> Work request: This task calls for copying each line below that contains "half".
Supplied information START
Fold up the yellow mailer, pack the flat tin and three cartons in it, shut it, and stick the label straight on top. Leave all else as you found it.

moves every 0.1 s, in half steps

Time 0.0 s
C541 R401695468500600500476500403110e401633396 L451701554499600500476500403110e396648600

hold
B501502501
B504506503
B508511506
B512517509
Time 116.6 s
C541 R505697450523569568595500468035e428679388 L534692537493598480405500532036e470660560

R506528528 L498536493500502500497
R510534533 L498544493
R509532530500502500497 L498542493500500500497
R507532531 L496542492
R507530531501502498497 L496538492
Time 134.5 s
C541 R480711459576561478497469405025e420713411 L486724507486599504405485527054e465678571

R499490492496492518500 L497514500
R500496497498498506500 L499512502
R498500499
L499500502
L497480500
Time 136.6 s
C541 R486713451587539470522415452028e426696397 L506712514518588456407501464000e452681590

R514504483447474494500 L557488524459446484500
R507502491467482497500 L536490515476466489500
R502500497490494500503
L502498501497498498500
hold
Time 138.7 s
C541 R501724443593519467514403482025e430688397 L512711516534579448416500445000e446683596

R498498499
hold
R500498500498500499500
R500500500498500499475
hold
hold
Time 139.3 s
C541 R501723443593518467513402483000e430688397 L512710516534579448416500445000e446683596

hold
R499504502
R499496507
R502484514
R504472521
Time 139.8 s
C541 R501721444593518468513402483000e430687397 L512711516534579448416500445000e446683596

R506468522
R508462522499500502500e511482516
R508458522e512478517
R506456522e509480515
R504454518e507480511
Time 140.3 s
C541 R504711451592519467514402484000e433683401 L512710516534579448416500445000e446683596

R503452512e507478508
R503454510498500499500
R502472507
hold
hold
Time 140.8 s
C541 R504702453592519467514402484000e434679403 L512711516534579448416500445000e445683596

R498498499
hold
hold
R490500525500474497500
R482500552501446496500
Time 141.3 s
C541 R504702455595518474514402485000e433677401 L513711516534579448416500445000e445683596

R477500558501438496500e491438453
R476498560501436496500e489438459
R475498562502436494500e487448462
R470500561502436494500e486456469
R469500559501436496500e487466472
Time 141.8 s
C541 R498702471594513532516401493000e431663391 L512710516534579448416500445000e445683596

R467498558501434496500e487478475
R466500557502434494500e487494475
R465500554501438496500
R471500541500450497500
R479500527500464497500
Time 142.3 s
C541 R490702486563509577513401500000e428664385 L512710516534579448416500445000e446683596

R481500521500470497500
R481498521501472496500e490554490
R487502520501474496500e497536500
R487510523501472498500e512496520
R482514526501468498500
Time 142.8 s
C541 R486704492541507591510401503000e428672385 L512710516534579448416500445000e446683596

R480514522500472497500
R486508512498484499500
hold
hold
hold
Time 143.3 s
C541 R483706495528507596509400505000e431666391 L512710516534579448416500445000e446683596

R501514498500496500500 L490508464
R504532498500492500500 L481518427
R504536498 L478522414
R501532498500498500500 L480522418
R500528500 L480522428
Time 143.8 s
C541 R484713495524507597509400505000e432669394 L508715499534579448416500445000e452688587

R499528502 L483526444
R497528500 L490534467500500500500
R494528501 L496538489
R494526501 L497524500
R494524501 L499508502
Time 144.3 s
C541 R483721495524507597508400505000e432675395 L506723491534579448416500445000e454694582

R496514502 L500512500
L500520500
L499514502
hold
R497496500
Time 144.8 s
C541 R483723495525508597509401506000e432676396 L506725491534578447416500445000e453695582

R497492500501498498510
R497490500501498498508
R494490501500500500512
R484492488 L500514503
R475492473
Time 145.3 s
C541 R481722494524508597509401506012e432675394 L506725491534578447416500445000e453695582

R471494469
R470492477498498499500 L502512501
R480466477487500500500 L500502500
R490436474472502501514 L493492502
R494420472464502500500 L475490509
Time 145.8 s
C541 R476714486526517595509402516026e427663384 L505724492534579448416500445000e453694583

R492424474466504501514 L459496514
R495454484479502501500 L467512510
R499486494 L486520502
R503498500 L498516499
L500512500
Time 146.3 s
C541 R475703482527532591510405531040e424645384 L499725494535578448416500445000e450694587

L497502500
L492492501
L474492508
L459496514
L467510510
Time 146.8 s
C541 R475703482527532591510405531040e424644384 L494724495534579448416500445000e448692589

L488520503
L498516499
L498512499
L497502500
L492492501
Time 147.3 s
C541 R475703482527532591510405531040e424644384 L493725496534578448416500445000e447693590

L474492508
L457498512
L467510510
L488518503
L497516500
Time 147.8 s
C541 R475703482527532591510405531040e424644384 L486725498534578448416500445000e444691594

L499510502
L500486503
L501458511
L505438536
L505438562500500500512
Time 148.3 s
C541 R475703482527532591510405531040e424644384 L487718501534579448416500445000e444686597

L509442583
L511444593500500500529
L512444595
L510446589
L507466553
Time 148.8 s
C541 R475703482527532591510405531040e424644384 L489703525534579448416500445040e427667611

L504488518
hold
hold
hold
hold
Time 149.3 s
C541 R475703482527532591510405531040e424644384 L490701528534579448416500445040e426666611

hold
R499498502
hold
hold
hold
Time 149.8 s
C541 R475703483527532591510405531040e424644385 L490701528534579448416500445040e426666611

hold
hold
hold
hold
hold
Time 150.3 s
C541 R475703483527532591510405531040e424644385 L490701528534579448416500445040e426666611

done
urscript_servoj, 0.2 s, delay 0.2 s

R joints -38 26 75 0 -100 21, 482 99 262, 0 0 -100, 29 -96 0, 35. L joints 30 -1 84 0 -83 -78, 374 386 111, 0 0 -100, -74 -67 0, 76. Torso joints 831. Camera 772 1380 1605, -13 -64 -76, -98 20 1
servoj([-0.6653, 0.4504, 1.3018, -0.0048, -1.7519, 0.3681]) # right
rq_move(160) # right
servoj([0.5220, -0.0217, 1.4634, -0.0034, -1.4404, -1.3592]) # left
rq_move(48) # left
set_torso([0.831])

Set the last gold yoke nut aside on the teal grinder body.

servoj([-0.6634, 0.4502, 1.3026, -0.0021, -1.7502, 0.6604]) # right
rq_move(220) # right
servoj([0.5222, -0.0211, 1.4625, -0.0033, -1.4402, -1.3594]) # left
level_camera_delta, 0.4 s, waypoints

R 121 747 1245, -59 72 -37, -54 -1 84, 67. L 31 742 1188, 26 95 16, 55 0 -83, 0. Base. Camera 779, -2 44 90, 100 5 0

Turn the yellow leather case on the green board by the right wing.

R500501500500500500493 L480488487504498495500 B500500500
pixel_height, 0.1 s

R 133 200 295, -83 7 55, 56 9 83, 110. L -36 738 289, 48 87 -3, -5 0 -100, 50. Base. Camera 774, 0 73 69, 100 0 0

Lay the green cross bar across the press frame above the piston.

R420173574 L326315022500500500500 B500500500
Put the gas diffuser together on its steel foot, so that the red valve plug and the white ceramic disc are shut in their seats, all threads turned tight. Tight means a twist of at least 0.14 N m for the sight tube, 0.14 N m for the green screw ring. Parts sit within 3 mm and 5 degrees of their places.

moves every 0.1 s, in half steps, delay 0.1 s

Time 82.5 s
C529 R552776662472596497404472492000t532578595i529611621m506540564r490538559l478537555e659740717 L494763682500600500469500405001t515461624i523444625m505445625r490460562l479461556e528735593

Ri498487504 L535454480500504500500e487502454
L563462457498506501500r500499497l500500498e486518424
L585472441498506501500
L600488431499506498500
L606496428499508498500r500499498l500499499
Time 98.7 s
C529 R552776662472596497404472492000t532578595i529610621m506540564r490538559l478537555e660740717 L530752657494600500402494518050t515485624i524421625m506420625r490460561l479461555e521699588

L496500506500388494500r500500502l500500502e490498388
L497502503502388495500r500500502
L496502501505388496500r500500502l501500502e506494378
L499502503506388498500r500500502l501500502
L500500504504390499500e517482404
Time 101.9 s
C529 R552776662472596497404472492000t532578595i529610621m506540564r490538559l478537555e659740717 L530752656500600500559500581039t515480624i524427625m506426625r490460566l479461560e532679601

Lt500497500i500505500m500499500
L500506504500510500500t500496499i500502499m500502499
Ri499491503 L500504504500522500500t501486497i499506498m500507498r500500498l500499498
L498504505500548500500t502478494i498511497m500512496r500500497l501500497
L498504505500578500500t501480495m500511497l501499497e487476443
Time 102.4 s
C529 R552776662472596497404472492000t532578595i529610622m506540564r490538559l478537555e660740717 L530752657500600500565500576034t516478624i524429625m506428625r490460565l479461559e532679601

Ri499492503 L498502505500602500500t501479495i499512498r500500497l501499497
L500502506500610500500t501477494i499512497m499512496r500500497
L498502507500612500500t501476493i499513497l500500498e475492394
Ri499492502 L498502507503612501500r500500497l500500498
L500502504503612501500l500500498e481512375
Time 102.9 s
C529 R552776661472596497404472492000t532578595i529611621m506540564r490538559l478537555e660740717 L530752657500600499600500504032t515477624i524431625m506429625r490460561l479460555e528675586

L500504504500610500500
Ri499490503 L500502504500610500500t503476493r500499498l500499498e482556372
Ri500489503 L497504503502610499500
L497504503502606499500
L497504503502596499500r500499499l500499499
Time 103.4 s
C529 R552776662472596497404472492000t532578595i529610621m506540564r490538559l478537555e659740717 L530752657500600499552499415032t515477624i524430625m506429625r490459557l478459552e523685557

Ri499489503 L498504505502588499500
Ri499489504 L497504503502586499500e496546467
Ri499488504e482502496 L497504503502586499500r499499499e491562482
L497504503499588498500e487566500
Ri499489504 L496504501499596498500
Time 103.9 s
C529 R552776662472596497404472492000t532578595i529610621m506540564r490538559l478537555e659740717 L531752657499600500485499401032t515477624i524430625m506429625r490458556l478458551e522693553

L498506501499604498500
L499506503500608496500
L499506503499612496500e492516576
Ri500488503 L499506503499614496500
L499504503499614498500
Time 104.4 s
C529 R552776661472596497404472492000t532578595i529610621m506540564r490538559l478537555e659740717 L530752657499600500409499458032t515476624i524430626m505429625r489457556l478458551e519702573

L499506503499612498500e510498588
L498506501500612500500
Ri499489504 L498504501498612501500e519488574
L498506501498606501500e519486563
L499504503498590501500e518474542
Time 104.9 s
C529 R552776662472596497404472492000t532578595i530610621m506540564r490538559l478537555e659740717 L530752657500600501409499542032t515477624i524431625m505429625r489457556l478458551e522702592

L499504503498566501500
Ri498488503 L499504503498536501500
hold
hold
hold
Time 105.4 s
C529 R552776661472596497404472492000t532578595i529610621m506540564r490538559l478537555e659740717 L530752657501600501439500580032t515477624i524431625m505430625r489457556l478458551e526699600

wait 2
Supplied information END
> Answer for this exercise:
moves every 0.1 s, in half steps
moves every 0.1 s, in half steps, delay 0.1 s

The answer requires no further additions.